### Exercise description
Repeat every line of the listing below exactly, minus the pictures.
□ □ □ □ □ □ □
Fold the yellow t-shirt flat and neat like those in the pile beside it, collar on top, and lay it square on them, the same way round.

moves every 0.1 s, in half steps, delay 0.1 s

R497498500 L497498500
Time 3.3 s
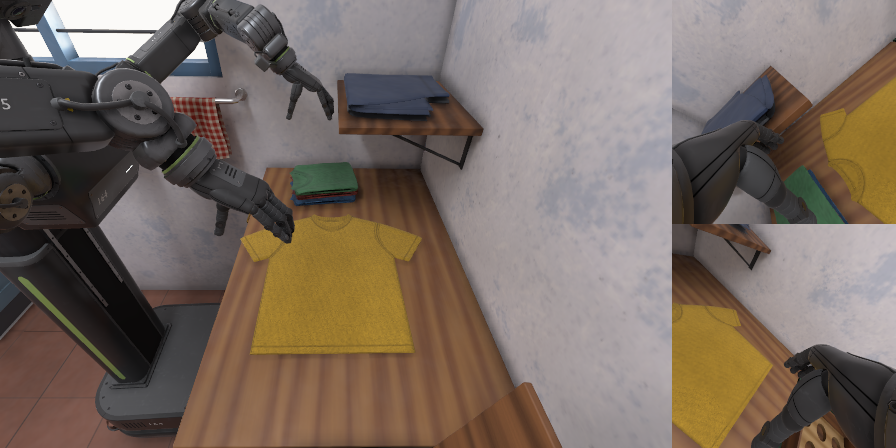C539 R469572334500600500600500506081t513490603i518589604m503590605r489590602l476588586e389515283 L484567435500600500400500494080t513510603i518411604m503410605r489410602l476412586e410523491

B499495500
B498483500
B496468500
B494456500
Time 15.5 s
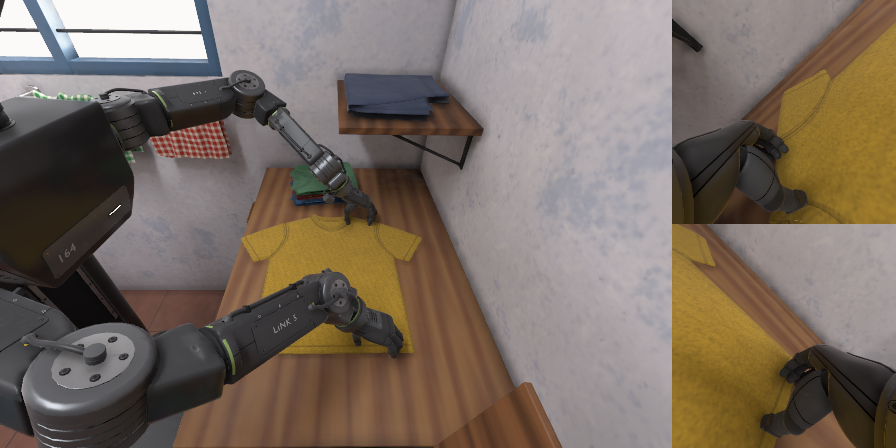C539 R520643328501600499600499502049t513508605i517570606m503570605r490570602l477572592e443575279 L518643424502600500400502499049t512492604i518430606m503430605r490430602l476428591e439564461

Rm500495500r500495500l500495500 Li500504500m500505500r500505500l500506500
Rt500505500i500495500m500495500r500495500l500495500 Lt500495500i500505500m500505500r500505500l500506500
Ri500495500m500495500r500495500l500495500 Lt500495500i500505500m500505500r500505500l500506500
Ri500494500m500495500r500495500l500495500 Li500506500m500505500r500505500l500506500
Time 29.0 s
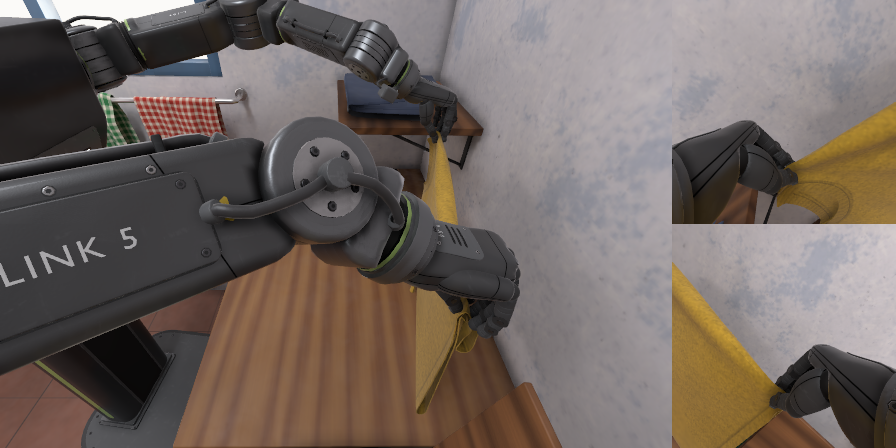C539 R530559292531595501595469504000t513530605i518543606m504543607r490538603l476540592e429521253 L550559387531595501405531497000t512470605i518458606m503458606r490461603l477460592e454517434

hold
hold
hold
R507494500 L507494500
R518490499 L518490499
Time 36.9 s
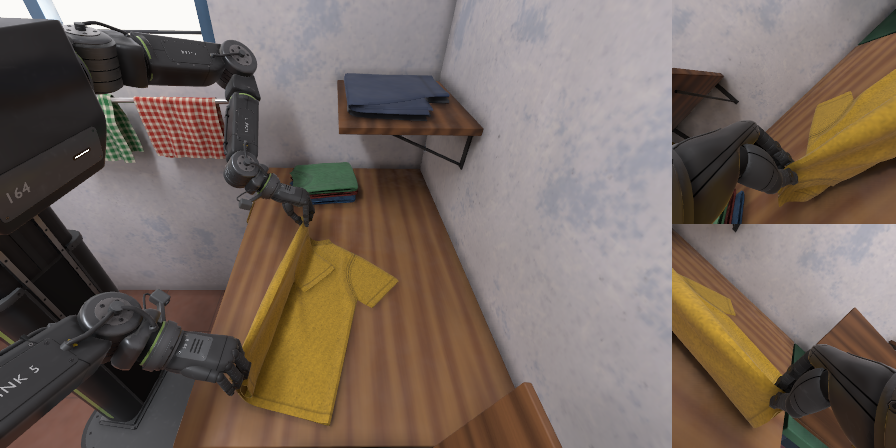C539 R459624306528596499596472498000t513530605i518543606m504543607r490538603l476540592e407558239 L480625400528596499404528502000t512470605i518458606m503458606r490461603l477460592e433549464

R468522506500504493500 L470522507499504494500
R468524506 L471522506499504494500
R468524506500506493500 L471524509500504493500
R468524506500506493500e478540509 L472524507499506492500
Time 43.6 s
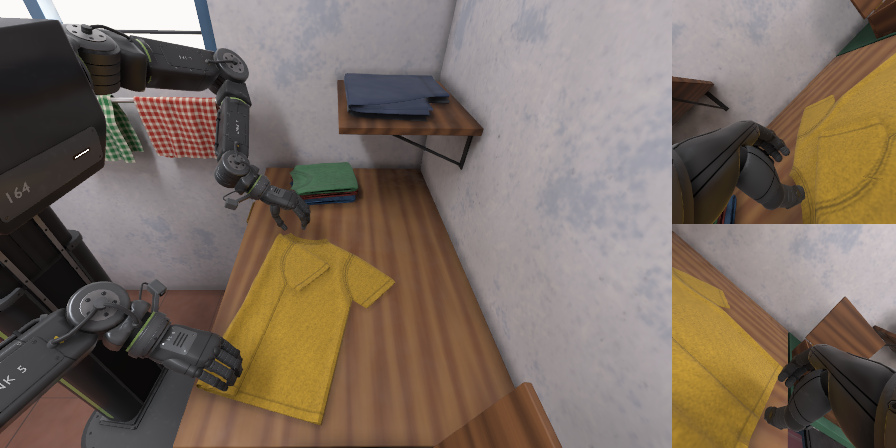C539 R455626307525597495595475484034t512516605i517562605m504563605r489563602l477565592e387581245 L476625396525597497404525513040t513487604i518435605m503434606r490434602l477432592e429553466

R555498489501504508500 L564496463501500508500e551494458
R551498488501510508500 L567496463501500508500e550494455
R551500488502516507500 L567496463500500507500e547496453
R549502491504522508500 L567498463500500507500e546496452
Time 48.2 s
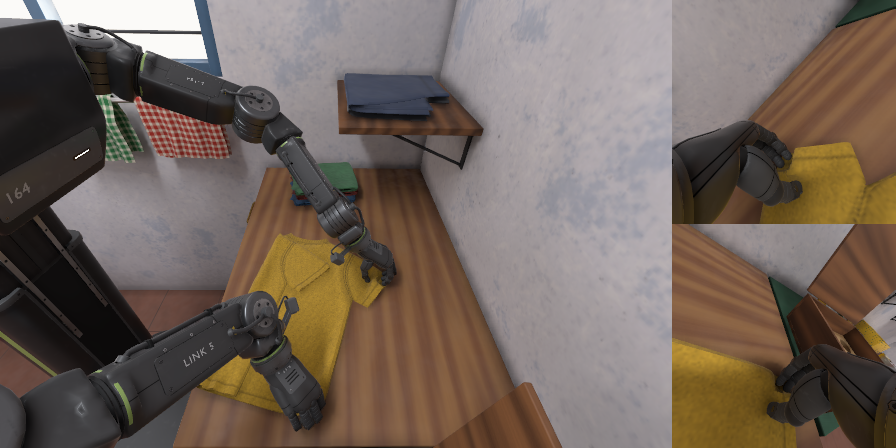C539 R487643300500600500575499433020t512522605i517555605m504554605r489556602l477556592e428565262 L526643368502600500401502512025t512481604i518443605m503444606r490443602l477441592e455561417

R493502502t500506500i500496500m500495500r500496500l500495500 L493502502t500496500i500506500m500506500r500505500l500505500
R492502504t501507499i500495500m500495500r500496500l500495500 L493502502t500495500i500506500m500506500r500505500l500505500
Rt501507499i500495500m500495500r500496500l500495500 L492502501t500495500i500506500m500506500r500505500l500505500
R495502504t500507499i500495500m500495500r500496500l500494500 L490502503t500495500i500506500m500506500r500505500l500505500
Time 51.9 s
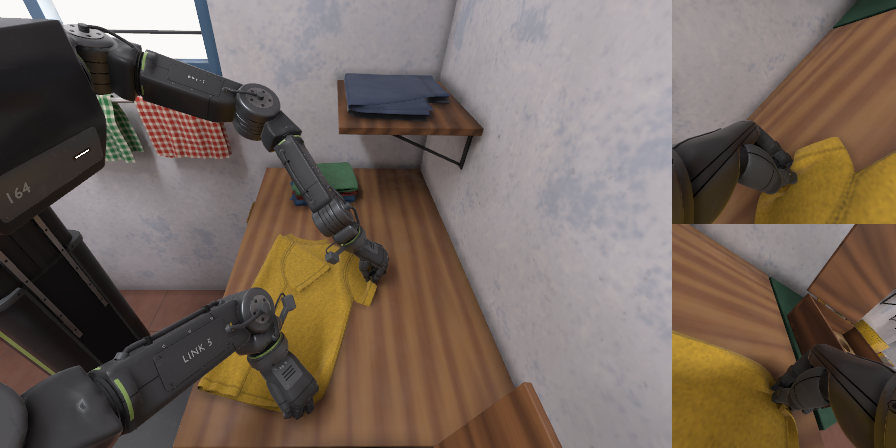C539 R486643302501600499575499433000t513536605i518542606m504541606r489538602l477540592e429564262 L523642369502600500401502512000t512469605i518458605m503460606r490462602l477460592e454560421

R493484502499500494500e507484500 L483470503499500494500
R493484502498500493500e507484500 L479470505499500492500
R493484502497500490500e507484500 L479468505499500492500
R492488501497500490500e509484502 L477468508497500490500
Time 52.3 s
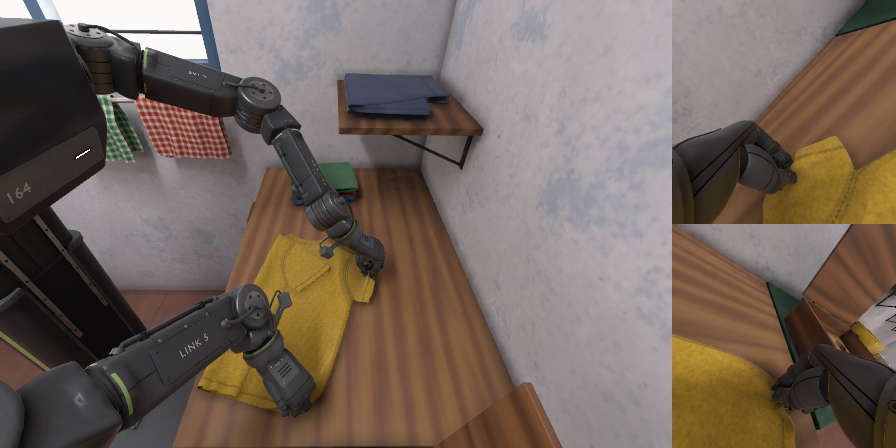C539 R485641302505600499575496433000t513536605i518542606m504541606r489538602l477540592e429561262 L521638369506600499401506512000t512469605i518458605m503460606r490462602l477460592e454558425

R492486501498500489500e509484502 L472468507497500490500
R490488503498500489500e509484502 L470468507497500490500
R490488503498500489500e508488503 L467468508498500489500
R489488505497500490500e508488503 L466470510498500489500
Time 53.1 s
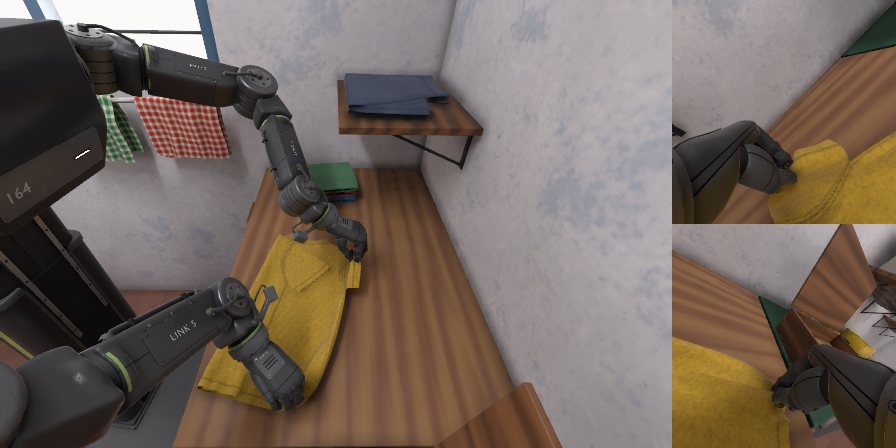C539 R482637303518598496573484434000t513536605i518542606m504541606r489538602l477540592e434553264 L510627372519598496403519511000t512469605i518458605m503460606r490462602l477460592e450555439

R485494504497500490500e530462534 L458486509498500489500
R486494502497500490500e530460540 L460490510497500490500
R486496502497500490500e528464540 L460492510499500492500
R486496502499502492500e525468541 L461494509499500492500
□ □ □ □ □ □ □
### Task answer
Fold the yellow t-shirt flat and neat like those in the pile beside it, collar on top, and lay it square on them, the same way round.

moves every 0.1 s, in half steps, delay 0.1 s

R497498500 L497498500
Time 3.3 s
C539 R469572334500600500600500506081t513490603i518589604m503590605r489590602l476588586e389515283 L484567435500600500400500494080t513510603i518411604m503410605r489410602l476412586e410523491

B499495500
B498483500
B496468500
B494456500
Time 15.5 s
C539 R520643328501600499600499502049t513508605i517570606m503570605r490570602l477572592e443575279 L518643424502600500400502499049t512492604i518430606m503430605r490430602l476428591e439564461

Rm500495500r500495500l500495500 Li500504500m500505500r500505500l500506500
Rt500505500i500495500m500495500r500495500l500495500 Lt500495500i500505500m500505500r500505500l500506500
Ri500495500m500495500r500495500l500495500 Lt500495500i500505500m500505500r500505500l500506500
Ri500494500m500495500r500495500l500495500 Li500506500m500505500r500505500l500506500
Time 29.0 s
C539 R530559292531595501595469504000t513530605i518543606m504543607r490538603l476540592e429521253 L550559387531595501405531497000t512470605i518458606m503458606r490461603l477460592e454517434

hold
hold
hold
R507494500 L507494500
R518490499 L518490499
Time 36.9 s
C539 R459624306528596499596472498000t513530605i518543606m504543607r490538603l476540592e407558239 L480625400528596499404528502000t512470605i518458606m503458606r490461603l477460592e433549464

R468522506500504493500 L470522507499504494500
R468524506 L471522506499504494500
R468524506500506493500 L471524509500504493500
R468524506500506493500e478540509 L472524507499506492500
Time 43.6 s
C539 R455626307525597495595475484034t512516605i517562605m504563605r489563602l477565592e387581245 L476625396525597497404525513040t513487604i518435605m503434606r490434602l477432592e429553466

R555498489501504508500 L564496463501500508500e551494458
R551498488501510508500 L567496463501500508500e550494455
R551500488502516507500 L567496463500500507500e547496453
R549502491504522508500 L567498463500500507500e546496452
Time 48.2 s
C539 R487643300500600500575499433020t512522605i517555605m504554605r489556602l477556592e428565262 L526643368502600500401502512025t512481604i518443605m503444606r490443602l477441592e455561417

R493502502t500506500i500496500m500495500r500496500l500495500 L493502502t500496500i500506500m500506500r500505500l500505500
R492502504t501507499i500495500m500495500r500496500l500495500 L493502502t500495500i500506500m500506500r500505500l500505500
Rt501507499i500495500m500495500r500496500l500495500 L492502501t500495500i500506500m500506500r500505500l500505500
R495502504t500507499i500495500m500495500r500496500l500494500 L490502503t500495500i500506500m500506500r500505500l500505500
Time 51.9 s
C539 R486643302501600499575499433000t513536605i518542606m504541606r489538602l477540592e429564262 L523642369502600500401502512000t512469605i518458605m503460606r490462602l477460592e454560421

R493484502499500494500e507484500 L483470503499500494500
R493484502498500493500e507484500 L479470505499500492500
R493484502497500490500e507484500 L479468505499500492500
R492488501497500490500e509484502 L477468508497500490500
Time 52.3 s
C539 R485641302505600499575496433000t513536605i518542606m504541606r489538602l477540592e429561262 L521638369506600499401506512000t512469605i518458605m503460606r490462602l477460592e454558425

R492486501498500489500e509484502 L472468507497500490500
R490488503498500489500e509484502 L470468507497500490500
R490488503498500489500e508488503 L467468508498500489500
R489488505497500490500e508488503 L466470510498500489500
Time 53.1 s
C539 R482637303518598496573484434000t513536605i518542606m504541606r489538602l477540592e434553264 L510627372519598496403519511000t512469605i518458605m503460606r490462602l477460592e450555439

R485494504497500490500e530462534 L458486509498500489500
R486494502497500490500e530460540 L460490510497500490500
R486496502497500490500e528464540 L460492510499500492500
R486496502499502492500e525468541 L461494509499500492500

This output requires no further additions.